[[Connectedness]]
# Path connectedness
A **path-connected** space is a topological space $(X, \mathcal{T})$ 
in which all points $x,y \in X$ may be connected by a [[Continuous path]] $c : [0,1] \to X$ so that $c(0)=x$ and $c(1) = y$.
A subset of $X$ may also be **path-connected**. #m/def/topology 

If $c$ is a [[Continuous path|continuous arc]] then $X$ is called **arc-connected**.
Path connectedness is stronger than ordinary connectedness  ([[Path connected implies connected]]), but weaker than arc connectedness.
Not every path-connected space is arc-connected, take the [[Line with two origins]].

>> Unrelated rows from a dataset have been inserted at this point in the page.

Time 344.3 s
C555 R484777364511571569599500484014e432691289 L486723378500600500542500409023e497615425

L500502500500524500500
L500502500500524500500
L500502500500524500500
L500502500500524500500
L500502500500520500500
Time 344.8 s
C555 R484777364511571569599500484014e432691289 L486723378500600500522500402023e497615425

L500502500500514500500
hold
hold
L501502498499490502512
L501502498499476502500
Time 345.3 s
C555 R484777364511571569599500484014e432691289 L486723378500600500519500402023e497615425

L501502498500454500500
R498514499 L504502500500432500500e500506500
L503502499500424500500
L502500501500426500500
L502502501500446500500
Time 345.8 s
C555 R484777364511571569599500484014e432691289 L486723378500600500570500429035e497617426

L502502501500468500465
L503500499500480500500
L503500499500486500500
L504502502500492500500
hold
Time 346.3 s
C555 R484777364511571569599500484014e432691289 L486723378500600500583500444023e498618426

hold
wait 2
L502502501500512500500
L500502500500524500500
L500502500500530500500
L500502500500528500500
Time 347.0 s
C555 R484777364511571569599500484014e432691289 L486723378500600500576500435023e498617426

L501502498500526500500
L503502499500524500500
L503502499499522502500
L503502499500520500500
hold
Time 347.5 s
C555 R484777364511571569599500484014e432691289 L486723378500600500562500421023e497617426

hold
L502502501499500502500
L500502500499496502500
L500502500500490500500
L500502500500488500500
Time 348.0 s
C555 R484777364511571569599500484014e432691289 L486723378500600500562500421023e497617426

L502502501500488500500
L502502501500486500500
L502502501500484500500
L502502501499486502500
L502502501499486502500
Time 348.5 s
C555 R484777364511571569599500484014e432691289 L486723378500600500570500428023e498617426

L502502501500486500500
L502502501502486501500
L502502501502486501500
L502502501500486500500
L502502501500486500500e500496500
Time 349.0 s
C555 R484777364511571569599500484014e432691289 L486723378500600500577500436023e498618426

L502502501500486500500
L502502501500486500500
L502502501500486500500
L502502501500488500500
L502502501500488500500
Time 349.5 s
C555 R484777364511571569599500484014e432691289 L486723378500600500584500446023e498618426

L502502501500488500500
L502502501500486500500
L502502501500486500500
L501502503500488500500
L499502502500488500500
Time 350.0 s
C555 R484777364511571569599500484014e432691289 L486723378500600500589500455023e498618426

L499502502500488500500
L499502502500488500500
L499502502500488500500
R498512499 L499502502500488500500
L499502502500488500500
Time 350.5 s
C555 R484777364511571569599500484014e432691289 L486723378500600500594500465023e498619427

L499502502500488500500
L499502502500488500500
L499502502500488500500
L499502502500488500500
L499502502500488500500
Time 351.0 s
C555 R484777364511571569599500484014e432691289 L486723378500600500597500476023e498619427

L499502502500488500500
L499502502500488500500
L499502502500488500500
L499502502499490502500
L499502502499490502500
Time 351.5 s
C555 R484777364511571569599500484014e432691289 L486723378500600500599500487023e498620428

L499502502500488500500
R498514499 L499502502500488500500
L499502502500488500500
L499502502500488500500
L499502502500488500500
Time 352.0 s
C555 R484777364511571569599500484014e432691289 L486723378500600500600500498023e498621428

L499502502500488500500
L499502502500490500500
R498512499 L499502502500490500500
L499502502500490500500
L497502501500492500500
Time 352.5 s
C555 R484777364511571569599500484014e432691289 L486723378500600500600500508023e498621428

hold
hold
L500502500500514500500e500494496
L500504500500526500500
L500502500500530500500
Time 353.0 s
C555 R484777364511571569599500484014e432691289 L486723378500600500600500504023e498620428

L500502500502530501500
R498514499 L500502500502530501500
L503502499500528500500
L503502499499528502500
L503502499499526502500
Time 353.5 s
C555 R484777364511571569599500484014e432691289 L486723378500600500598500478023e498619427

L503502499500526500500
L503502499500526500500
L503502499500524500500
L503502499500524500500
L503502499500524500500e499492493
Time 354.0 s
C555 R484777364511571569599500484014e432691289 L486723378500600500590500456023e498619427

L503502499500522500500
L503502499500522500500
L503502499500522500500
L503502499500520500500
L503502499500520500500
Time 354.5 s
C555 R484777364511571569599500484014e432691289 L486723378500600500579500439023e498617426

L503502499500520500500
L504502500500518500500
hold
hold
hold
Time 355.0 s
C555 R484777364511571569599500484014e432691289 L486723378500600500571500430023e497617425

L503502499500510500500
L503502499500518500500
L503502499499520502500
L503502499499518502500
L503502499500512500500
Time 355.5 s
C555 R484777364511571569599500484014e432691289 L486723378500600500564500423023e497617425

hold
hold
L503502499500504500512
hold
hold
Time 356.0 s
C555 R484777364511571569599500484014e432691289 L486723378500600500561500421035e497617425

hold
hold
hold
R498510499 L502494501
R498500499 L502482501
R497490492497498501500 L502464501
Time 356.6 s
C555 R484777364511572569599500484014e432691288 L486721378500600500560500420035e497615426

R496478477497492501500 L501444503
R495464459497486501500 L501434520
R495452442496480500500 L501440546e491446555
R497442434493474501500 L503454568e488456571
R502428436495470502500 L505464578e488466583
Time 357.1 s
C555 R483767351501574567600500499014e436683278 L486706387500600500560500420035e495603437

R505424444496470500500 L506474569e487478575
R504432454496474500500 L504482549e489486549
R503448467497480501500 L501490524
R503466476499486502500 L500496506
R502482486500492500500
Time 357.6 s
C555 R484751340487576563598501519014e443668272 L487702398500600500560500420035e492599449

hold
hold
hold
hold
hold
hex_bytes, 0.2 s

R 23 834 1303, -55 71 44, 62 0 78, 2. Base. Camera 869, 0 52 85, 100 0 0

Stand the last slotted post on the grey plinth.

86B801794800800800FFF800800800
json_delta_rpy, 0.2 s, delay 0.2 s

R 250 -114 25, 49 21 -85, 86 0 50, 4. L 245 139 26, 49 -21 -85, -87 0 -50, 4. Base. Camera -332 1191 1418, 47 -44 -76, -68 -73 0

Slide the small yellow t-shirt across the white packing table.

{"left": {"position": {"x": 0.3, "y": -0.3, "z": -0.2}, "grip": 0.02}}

## Path-connected components

Two points $x,y \in X$ are said to be path-connected iff there exists a connected path between them,
and we write $x \sim y$.
This is an equivalence relation ([[Connectedness is transitive]]) and the equivalence classes are called **path-connected components** of $X$.

## Properties
- [[Main theorem of connectedness]]: Path connectedness is preserved by continuous functions, thus it is a [[Topological property]]. 
- [[Connectedness is transitive]]: Path-connected neighbourhoods of a point have a path-connected union.
- Any $c([0,1])$ is connected
- Convex subsets of $\mathbb{R}^n$ are connected
- Every path-connected [[Hausdorff space]] is arc-connected.
- A space is path-connected iff [[Constant map|constant maps]] form a [[Homotopy of maps|homotopy class]].
- [[Path connectedness is homotopy invariant]]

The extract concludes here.